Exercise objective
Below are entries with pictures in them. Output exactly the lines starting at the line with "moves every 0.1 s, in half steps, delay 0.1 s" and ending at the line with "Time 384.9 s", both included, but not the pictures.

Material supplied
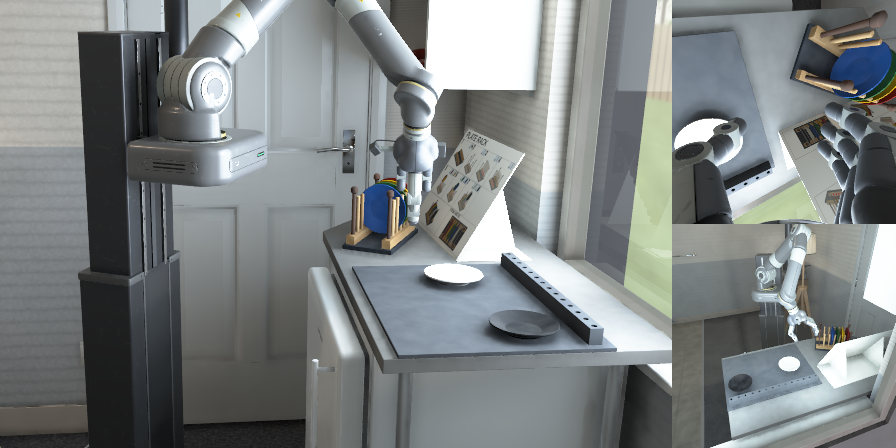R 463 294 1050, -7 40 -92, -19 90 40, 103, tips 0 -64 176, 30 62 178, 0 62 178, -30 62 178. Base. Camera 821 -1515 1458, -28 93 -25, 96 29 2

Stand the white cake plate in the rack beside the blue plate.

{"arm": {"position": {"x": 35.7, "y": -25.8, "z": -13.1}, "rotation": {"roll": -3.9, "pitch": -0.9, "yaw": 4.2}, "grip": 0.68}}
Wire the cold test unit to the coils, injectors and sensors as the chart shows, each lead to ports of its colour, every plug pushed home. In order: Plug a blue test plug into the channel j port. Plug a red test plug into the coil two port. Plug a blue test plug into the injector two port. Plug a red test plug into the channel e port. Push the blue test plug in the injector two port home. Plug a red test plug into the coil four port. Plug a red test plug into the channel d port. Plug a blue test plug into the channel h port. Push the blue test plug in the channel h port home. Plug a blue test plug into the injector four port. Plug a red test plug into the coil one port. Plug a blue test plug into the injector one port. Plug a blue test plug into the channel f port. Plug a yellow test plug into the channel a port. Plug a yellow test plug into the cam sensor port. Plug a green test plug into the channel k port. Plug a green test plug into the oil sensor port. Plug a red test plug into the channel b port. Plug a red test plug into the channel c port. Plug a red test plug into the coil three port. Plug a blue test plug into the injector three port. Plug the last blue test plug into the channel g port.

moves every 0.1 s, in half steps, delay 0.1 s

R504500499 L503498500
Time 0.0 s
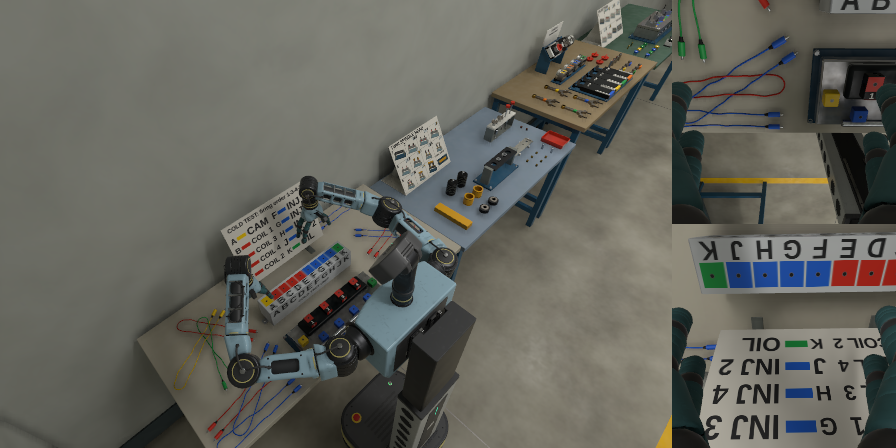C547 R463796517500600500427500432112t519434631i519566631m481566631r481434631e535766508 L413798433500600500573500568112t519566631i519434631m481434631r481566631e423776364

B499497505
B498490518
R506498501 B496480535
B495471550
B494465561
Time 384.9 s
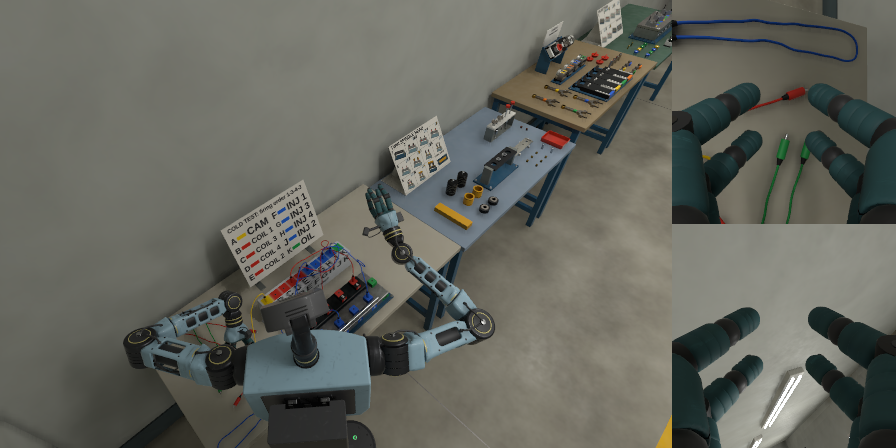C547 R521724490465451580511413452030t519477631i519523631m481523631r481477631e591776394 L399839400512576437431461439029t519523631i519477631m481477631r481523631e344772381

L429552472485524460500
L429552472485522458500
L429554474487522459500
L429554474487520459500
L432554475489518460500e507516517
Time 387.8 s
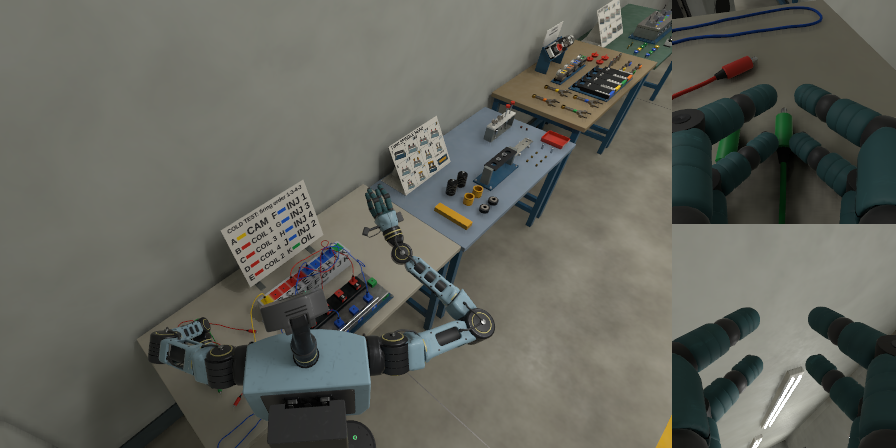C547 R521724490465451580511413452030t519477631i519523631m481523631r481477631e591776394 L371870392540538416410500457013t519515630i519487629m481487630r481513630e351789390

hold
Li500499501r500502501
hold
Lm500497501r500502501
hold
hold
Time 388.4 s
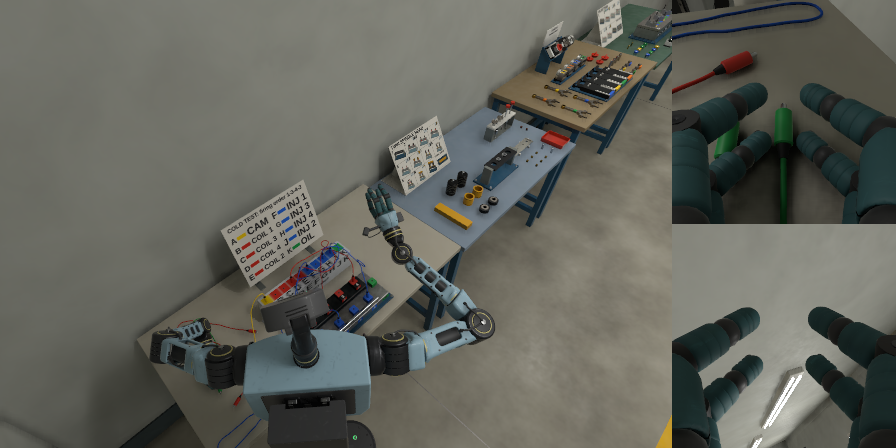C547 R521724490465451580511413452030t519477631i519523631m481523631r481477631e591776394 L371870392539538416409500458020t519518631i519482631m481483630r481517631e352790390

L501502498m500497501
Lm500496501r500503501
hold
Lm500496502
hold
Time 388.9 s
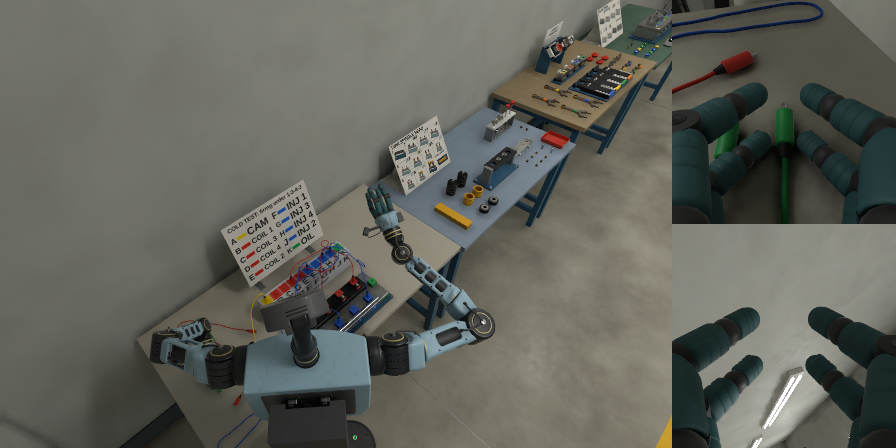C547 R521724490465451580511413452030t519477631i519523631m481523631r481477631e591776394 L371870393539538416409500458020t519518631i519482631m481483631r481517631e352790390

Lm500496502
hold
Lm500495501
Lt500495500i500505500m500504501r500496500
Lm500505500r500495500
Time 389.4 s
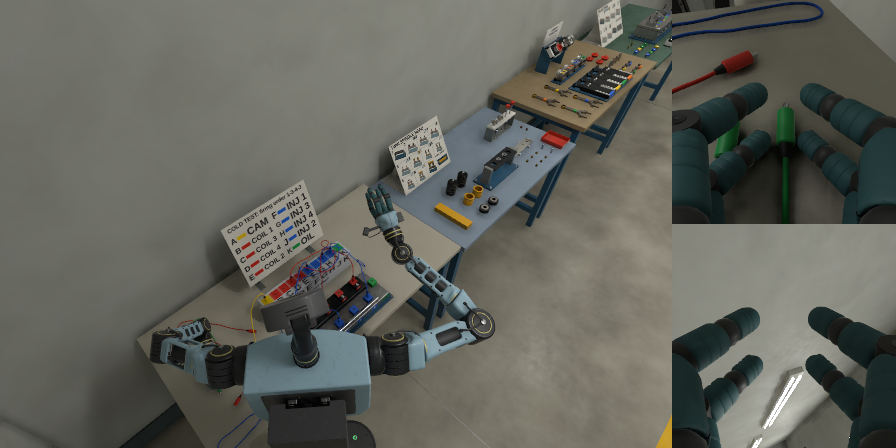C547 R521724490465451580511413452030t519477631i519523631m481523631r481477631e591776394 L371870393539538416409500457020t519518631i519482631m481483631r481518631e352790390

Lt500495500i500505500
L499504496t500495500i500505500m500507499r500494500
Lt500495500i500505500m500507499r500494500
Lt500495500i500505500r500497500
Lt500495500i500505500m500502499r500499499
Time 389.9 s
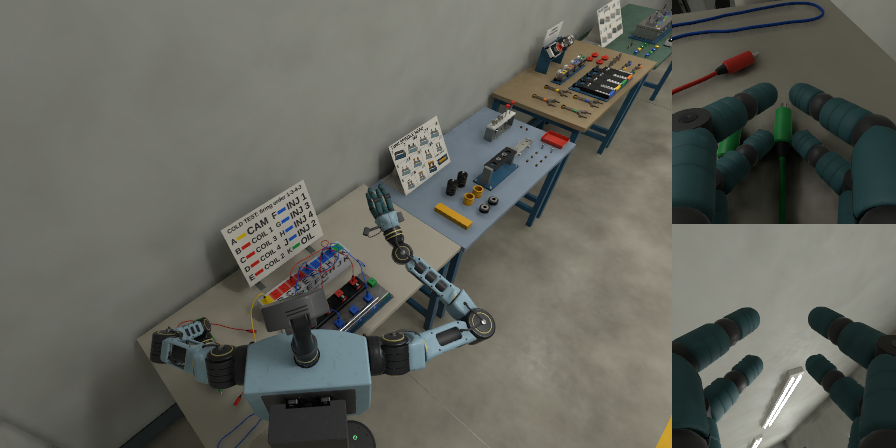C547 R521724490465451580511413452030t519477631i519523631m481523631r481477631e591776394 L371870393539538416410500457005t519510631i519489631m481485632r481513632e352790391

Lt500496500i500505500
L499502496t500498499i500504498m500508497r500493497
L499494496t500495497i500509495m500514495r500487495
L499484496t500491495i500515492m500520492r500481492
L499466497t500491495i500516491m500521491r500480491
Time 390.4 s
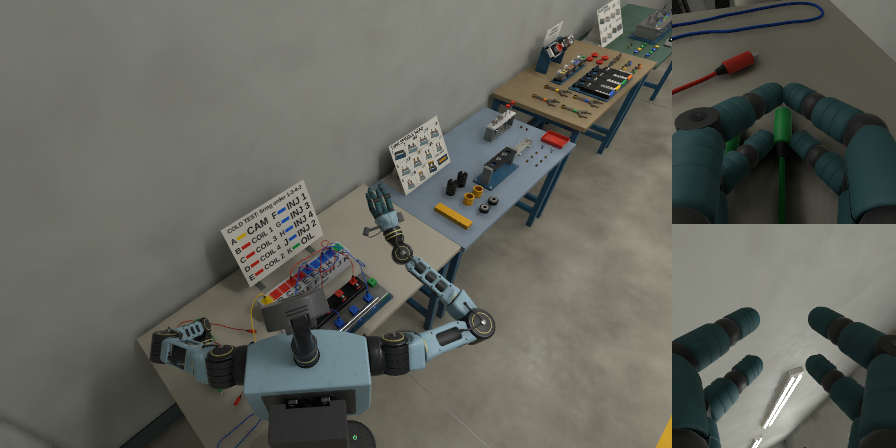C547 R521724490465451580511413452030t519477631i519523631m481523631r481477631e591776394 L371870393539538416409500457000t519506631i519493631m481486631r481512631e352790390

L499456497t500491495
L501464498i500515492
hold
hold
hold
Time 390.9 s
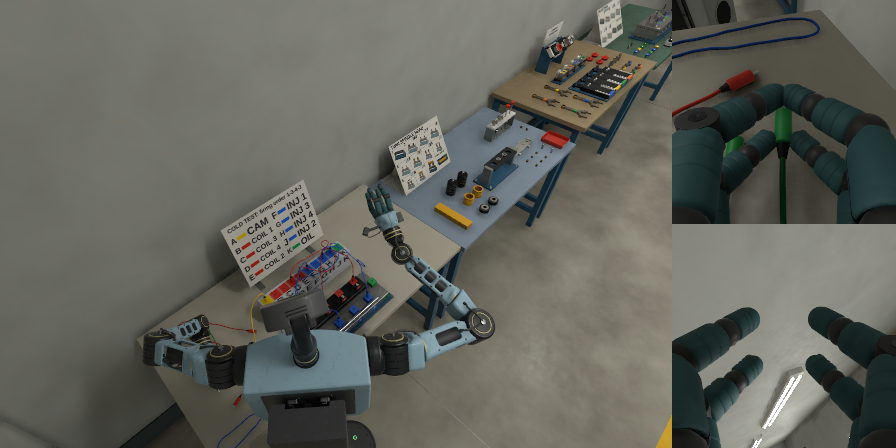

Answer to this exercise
moves every 0.1 s, in half steps, delay 0.1 s

R504500499 L503498500
Time 0.0 s
C547 R463796517500600500427500432112t519434631i519566631m481566631r481434631e535766508 L413798433500600500573500568112t519566631i519434631m481434631r481566631e423776364

B499497505
B498490518
R506498501 B496480535
B495471550
B494465561
Time 384.9 s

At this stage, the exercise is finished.